Il y a une tension entre une pratique assumée de la reconstitution et l’idée que cette reconstitution peut conduire à l’enregistrement le plus direct possible d’une interaction sociale/ vie d’un groupe. Cependant, il faut ici considérer le rôle du montage du son!


La notion de Direct Un fait de langage… qui éloigne parfois de la pratique Dans le direct, il n’y a pas de voix off, un minimum de bruit d’ambiance (son libre), mais beaucoup de montage!

il faut faire ici une distinction entre le son direct et le son synchrone (…) [car] le monteur déplace de nombreux sons afin de créer un contexte sonore (Bouchard, 2012, p. 175-76).


La technique pour un son strictement synchrone existait Le single system, a été développé pour répondre aux besoins de reportage des télévisions. Le son et l’image sont enregistrés sur la même bande. L’image est fixée sur une partie de la pellicule, généralement dans un format 16mm. Une bande est réservée au son, sur piste optique ou magnétique (…). Ce système peut sembler parfaitement adapté au cinéma léger et synchrone. Or, le single system n’est retenu par les cinéastes dans aucun des pôles de développement (…). En fait, le single system ne s’adapte pas aux besoins des cinéastes du direct. Le gros défaut de ce type de synchronisation est la difficulté de réaliser des montages complexes avec un son et une image fixés sur le même support (Bouchard, 2012, p. 130).

En fait, ce qui intéresse les réalisateurs et les techniciens du direct, c’est la possibilité de synchroniser l’image et le son tout en les conservant sur deux supports distincts. L’image est filmée par la caméra.

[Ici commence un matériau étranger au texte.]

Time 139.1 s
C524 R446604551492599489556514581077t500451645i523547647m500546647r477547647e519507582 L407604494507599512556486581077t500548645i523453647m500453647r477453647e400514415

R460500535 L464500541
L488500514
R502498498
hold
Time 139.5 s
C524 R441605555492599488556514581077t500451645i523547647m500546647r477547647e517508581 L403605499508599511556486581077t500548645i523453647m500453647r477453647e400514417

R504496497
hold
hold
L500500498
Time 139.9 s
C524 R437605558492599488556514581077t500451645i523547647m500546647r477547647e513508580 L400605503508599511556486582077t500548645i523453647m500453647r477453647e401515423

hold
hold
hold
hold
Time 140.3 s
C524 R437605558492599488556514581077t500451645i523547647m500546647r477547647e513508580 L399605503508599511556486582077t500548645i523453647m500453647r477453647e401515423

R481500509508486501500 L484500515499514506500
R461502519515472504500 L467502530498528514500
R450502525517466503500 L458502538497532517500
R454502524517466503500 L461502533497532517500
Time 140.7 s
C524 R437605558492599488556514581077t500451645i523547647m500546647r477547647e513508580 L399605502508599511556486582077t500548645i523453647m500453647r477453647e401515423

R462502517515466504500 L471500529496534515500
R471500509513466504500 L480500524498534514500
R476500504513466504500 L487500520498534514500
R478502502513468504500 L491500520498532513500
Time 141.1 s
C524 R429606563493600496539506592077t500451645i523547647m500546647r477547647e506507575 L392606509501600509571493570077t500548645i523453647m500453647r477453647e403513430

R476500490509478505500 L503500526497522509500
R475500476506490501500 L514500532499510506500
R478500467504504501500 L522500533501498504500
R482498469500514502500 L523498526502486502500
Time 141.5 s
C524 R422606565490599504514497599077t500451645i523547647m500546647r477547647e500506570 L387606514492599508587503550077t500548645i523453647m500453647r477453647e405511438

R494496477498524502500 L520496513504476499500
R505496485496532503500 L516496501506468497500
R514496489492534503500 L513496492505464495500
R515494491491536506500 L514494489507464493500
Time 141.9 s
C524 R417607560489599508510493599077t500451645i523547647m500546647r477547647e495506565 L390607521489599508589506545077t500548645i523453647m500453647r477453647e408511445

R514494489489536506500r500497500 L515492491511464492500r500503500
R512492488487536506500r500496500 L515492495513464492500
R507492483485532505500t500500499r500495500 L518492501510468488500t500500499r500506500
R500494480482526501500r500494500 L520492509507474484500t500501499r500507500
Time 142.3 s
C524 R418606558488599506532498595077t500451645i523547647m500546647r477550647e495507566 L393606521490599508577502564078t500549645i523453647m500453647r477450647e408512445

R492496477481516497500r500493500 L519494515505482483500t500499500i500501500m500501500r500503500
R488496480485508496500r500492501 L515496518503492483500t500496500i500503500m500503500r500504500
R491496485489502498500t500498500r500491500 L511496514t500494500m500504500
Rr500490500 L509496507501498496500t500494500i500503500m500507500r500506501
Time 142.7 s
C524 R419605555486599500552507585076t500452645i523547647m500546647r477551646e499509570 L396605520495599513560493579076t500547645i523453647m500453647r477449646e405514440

Le son est enregistré par un magnétophone (souvent un Nagra). Cela permet a posteriori de travailler le son au montage. Ainsi, le cinéma direct est il bien léger, mais il est bien souvent non synchrone!


Quelle est l’actualité du direct? Une esthétique ou une pratique?

Reproduire les critères définitoires d’un style (une pratique encore courante à l’ONF notamment) ou poursuivre une expérimentation sur la technique. Cette seconde option conduit à se demander quels sont les lieux qui reprennent l’esprit du direct aujourd’hui. Une proposition pourrait être de les retrouver du côté des images produites avec des téléphones portables ou avec des caméras d’action, comme c’est le cas dans le film Leviathan (2012). Concernant l’ONF, ce serait alors les « projets spéciaux » (projections sur dôme comme Kyma, dans l’espace public comme Expo67Live, usage de caméras thermiques comme Ora) et le webdocumentaire (ONF/Interactive) qui seraient concernés. Le questionnement doit rester ouvert.